The arrival of gene doping can be traced directly to the cracking of the human genome and the emergence of gene therapy, which is used to treat a variety of diseases including cancer. According to Friedmann, WADA has established a research program that plans to design new tests for gene doping, based on technologies developed around the Human Genome Project. Historically, to discover genetic changes it was necessary to test the muscle or bone that had undergone the change. But after taking a close look at this in the lab, Friedmann believes there are effective ways of testing tissue, blood or urine to see if the body has been genetically altered. "There are interesting preliminary results, but I can't expand on that," Friedmann says. Just how soon this research will translate into a marketplace-ready test for gene doping is anyone's guess. There is no timeline because there are so many different genes involved. "This idea still needs to prove itself," Friedmann says. "But we're all encouraged by the results, and WADA very much wants to be ahead of the curve on this and has funded a dozen or more labs on gene doping."
Of course, the issue of genetics is always attended by a variety of ethical questions, especially when mixed with the questions of athletes and cheating.

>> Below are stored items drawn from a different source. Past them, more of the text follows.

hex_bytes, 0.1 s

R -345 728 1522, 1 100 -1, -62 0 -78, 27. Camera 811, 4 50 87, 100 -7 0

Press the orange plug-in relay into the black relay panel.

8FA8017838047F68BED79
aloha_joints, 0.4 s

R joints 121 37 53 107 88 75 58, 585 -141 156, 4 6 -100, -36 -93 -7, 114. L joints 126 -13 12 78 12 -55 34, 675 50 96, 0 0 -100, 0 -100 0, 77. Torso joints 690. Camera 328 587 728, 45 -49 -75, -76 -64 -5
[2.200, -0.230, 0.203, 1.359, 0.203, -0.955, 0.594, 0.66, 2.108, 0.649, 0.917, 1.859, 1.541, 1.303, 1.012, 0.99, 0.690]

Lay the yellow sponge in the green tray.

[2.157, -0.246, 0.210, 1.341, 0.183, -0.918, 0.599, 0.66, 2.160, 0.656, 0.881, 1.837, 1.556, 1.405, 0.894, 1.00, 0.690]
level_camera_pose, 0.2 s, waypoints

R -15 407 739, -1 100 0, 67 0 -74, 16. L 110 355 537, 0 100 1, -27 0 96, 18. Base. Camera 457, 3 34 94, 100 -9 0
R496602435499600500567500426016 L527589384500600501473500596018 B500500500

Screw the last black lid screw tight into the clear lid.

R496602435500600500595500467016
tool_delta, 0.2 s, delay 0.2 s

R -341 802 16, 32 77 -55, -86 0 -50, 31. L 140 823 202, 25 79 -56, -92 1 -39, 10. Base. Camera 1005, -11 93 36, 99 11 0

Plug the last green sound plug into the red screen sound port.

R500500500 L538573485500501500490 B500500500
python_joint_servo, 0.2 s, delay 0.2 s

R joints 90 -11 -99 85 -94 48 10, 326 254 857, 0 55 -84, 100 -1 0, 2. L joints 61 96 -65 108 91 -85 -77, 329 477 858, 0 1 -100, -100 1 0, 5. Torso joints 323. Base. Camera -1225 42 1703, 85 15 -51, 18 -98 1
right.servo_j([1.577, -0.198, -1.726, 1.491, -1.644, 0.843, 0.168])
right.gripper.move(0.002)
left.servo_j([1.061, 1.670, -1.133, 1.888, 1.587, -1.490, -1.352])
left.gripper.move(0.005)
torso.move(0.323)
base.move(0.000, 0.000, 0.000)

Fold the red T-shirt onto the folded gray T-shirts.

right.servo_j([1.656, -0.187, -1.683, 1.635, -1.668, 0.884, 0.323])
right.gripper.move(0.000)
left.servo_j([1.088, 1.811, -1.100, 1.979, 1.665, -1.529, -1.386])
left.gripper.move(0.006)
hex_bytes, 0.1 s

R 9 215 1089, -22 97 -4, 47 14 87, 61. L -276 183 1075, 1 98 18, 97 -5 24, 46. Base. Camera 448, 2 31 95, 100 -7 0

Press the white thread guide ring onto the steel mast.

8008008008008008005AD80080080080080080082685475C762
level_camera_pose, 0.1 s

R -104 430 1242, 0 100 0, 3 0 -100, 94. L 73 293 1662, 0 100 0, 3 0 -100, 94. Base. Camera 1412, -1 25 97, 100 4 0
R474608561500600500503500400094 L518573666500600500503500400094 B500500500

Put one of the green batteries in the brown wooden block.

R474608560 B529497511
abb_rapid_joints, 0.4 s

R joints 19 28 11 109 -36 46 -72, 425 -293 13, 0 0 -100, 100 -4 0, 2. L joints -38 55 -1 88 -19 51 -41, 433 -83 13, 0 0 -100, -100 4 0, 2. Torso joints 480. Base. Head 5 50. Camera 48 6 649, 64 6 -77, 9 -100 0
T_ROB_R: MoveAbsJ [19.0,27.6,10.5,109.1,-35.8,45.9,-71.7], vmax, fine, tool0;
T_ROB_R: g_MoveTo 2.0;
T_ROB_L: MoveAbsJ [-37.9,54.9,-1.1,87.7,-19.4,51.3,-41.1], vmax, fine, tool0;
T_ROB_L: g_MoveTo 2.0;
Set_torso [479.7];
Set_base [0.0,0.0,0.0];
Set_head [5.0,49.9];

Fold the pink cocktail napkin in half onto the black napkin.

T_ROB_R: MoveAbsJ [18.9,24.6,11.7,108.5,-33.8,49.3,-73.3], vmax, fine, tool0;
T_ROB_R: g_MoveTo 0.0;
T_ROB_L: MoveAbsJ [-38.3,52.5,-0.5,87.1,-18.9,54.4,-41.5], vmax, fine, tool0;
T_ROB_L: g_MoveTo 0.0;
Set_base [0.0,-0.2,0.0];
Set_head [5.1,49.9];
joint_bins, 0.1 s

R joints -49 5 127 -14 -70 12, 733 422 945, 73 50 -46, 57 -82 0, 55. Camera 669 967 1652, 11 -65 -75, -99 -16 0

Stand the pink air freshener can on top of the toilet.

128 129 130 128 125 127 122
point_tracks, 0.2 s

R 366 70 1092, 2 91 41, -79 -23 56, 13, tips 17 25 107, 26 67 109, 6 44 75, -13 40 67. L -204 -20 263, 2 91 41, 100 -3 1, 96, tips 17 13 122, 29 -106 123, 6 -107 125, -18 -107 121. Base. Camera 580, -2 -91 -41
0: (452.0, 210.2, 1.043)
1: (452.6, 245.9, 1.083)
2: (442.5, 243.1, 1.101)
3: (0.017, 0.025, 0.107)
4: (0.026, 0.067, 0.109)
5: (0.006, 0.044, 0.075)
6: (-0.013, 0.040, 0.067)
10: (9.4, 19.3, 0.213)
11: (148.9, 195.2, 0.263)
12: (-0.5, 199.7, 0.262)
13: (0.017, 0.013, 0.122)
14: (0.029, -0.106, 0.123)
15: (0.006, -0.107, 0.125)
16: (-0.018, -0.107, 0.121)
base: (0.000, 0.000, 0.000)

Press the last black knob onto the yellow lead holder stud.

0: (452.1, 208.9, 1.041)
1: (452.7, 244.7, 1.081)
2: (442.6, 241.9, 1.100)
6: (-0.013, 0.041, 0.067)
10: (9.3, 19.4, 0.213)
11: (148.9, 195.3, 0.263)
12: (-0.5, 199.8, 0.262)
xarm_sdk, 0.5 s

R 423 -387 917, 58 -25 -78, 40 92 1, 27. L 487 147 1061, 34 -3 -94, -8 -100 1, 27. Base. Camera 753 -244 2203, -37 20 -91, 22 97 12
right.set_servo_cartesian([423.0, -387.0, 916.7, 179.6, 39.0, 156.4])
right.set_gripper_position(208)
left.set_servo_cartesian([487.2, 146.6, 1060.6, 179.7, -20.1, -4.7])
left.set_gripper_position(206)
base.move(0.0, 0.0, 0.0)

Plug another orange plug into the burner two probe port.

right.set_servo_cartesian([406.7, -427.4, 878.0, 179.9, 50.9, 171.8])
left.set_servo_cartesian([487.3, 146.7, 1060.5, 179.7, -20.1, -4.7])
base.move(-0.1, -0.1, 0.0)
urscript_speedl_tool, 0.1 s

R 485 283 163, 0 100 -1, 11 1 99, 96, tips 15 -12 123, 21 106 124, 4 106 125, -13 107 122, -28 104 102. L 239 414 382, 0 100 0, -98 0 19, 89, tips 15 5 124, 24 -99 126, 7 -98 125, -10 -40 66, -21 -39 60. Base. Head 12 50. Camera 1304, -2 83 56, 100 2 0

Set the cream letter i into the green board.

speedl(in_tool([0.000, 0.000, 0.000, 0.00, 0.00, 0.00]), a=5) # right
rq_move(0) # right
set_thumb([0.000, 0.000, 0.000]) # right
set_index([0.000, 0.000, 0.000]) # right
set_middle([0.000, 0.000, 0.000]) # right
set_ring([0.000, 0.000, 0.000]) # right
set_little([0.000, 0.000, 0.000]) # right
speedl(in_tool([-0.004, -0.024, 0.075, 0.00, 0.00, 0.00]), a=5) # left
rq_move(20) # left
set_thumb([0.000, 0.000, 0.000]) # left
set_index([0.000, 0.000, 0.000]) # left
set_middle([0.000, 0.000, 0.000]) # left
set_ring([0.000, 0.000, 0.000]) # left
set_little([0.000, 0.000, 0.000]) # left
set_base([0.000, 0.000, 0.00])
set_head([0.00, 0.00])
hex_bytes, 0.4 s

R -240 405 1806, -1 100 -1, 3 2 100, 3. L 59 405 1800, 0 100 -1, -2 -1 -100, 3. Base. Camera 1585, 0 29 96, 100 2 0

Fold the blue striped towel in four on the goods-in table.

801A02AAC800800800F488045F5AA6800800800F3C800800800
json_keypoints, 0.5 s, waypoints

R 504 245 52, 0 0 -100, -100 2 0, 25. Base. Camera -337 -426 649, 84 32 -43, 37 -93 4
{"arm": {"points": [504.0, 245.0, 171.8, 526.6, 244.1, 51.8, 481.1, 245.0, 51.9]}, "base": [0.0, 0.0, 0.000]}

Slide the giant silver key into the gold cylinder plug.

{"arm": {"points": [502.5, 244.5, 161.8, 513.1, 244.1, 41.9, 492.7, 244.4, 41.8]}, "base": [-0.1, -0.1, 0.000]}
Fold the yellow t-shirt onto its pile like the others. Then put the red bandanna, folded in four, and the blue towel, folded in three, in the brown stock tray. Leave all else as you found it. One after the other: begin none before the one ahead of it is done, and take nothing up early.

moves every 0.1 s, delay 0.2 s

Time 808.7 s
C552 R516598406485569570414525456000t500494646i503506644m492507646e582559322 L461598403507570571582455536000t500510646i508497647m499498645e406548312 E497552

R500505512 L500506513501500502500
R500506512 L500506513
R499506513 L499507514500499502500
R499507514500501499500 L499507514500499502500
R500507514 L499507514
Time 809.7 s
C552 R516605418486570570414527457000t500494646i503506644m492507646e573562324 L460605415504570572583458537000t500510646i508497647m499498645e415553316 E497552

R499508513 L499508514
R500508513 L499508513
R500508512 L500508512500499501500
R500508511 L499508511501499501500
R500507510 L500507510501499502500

It makes for inevitable quandaries. For example, as gene therapy becomes more commonplace in medical treatment, many athletes will undergo such procedures legitimately, and that will show up on any test. Friedmann says these athletes should be allowed to apply for an exemption. "This is all very subjective, but the hope is that it will be a fair process that will allow the athlete who has had gene therapy for legitimate reasons to state his or her purpose for it," he says. "The sporting authorities can then either accept or reject it."
As these Olympics continue, the more "traditional" ways of cheating through doping are still what concern Olympics officials most. But gene doping is looming on the horizon. Because it is so new and complicated, it still poses great risks: a handful of patients who have undergone gene therapy for diseases like leukemia have died. So Friedmann insists that sporting authorities must err on the side of caution. "If gene doping is happening already, as we suspect, it's being done unethically and with immature technology, and that makes it inherently very dangerous," Friedmann says. "Most of the information is already published and in the medical literature, the opportunity is there, there is the pressure on these athletes to perform, and of course so much money is potentially involved. Few of us would be shocked if something were going on at these Olympics. But whether anything is discovered during these next few weeks remains to be seen." Friedmann hopes the research he's doing now will lead to such discoveries at future Games.